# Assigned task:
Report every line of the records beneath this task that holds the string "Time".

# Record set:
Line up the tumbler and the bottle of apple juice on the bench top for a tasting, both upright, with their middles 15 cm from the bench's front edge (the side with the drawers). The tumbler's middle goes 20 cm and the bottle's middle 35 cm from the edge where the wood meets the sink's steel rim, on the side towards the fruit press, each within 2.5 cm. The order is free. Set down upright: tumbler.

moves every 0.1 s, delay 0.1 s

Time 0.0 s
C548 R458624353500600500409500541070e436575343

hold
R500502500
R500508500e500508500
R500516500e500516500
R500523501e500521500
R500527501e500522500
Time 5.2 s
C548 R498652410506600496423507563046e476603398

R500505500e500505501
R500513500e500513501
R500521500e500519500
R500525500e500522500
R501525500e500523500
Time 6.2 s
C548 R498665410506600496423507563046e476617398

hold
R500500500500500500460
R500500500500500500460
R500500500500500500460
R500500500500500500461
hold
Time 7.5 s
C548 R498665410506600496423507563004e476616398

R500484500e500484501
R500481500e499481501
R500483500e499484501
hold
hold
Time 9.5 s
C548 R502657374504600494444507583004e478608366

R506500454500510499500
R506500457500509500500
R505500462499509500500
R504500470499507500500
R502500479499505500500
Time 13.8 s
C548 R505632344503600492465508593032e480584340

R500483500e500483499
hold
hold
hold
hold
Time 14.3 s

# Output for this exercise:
Time 0.0 s
Time 5.2 s
Time 6.2 s
Time 7.5 s
Time 9.5 s
Time 13.8 s
Time 14.3 s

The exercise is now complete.